Friday, April 24, 2020

Review: Beastie Boys Story

Image courtesy of Apple TV.
More than merely a jaunt down memory lane - although there's certainly some of that - Spike Jonze's "Beastie Boys Story" is an enjoyable, informative and more-sage-than-you'd-imagine concert film without an actual concert.

Shot at Kings Theater in Brooklyn and led by the band's two surviving members - Adam Horovitz (Ad-Rock) and Mike Diamond (Mike D); Adam Yauch (MCA) died of cancer in 2012 - the film chronicles the story of the group from a punk rock band in the early 1980s to a hip hop mega-group produced by Russell Simmons and Rick Rubin, both of whom Mike D and Ad-Rock appear to suggest exploited them.

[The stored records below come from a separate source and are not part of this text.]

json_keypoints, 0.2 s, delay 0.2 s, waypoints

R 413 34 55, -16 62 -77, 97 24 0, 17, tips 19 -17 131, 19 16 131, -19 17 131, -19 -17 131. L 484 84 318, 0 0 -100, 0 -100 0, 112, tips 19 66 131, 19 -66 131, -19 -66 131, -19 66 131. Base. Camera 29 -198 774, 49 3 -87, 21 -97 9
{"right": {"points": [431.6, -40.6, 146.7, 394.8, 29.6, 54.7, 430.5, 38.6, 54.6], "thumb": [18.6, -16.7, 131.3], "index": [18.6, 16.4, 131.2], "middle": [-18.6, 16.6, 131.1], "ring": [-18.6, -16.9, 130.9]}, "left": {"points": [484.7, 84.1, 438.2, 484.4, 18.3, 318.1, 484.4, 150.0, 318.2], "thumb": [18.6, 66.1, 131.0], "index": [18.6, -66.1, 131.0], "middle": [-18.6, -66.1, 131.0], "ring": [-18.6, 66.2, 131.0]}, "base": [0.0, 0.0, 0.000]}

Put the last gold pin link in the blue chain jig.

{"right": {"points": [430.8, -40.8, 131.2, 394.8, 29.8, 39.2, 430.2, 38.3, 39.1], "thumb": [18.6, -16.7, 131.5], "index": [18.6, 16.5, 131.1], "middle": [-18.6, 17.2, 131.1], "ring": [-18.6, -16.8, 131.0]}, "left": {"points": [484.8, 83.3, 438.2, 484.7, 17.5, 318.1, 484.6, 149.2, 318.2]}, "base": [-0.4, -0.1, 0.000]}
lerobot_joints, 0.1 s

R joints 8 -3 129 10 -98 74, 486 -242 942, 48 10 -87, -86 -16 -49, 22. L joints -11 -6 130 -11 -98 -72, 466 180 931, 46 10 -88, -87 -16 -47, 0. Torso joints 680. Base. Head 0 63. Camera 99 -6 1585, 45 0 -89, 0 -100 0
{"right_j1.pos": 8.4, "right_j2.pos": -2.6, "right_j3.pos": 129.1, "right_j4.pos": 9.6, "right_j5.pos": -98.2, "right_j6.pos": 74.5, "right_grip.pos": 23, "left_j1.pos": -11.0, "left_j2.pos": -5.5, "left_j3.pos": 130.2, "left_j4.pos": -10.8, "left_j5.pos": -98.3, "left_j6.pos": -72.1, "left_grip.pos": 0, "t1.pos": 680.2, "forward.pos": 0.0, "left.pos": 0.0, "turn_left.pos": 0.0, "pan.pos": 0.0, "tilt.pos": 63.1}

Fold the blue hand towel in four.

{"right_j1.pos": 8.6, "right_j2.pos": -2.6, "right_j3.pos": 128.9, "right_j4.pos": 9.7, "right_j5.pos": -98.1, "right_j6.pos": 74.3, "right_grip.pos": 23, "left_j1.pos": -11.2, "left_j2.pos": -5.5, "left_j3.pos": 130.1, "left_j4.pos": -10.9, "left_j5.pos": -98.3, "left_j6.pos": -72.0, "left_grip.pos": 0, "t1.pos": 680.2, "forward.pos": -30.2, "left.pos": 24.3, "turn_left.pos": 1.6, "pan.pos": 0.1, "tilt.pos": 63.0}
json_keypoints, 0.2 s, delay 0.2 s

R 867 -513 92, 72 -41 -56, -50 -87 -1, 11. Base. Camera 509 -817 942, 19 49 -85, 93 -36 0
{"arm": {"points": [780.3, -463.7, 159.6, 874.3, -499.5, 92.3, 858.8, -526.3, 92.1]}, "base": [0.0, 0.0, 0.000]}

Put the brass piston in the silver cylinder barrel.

One of the film's most surprisingly refreshing elements is that it often comes across as two older men looking back upon their youths with a bemused attitude, occasionally shaking their heads at their own foolishness and discussing the capacity for change. It's also a tribute to friendship and creative bonds, and at times emotionally explores the concept of the passage of time and the experience of loss.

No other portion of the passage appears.